L’un des cinéastes qui a le mieux compris la transition du populaire au pop est Pedro Almodóvar, indique l’auteur : «Pas encore dans ses premiers films, mais ensuite il voit que le substrat de ce pays est la sainete, comme Jardiel Poncela, Mihura l’a fait… Et il a dit à plusieurs reprises que si son cinéma a réussi là-bas, c’est parce qu’il a travaillé sur une tradition bien établie sur laquelle Berlanga avait déjà travaillé, celle de la sainete, de La Codorniz, d’Azcona,…». En fait, révèle Sánchez Vidal, Tarantino l’admire : « Il dit qu’il a réalisé qu’il pouvait faire ce qu’il avait en tête en regardant un film d’Almodóvar à Los Angeles. « C’est le gars qui a le courage de faire des choses que nous n’osons pas ici », a-t-il déclaré textuellement.

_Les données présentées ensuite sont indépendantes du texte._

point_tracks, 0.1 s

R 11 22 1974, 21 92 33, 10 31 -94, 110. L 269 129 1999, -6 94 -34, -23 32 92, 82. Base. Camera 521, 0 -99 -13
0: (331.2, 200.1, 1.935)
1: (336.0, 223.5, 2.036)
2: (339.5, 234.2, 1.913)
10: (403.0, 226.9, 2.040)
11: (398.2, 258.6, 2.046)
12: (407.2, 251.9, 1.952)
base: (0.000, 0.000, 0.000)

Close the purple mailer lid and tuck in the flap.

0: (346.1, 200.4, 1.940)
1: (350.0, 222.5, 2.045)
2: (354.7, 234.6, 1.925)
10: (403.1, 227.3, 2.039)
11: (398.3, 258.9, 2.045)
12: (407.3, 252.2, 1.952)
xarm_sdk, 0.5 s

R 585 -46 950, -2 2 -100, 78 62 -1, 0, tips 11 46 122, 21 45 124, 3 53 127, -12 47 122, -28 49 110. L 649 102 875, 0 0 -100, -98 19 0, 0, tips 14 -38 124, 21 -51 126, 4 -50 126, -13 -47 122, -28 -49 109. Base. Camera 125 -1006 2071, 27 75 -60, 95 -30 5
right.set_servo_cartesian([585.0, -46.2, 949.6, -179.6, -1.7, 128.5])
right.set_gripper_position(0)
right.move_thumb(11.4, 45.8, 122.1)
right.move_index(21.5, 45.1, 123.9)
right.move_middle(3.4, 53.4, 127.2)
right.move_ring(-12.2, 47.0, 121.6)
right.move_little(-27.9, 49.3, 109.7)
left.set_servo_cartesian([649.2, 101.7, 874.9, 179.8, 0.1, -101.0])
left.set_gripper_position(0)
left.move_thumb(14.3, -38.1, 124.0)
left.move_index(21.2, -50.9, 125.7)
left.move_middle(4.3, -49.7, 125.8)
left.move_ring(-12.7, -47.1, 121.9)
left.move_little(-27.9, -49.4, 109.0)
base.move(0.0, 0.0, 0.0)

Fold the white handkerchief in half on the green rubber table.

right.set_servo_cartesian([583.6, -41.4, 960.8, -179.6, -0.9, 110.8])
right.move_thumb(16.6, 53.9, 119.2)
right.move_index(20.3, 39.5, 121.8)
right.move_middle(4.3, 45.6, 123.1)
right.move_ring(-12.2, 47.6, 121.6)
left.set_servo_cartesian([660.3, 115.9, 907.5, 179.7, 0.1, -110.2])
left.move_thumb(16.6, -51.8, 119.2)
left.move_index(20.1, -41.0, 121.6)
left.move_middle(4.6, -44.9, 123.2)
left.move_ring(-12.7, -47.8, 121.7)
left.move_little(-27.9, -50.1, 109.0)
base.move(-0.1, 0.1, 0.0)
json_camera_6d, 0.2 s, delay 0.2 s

« Les enfants jouent avec ce qu’ils voient dans les films et voient le monde tel qu’il y correspond »

L’homme de La Manche a réussi à faire connaître ses films auprès de leur réalisateur malgré les stars qu’il dirige : «Le seul qui y était parvenu auparavant était Berlanga. Puis d’autres plus commerciaux comme Amenábar l’ont fait. Ce dernier a une touche d’auteur commerciale qui est la voie qu’Hitchcock a ouverte à Hollywood. Des actrices et acteurs populaires ont participé, mais c’étaient des films d’Hitchcock.

Le livre a pour sous-titre Une célébration du cinéma et de la culture en Espagne. Un bon résumé du travail : «Les enfants jouent avec ce qu’ils voient dans les films et voient le monde selon ce qu’ils ont appris à l’écran. Ce qui marque une personne, c’est ce qui lui arrive en tant qu’enfant et à cette époque dont nous parlons ici, il y avait les films et les bandes dessinées », conclut Agustín Sánchez Vidal.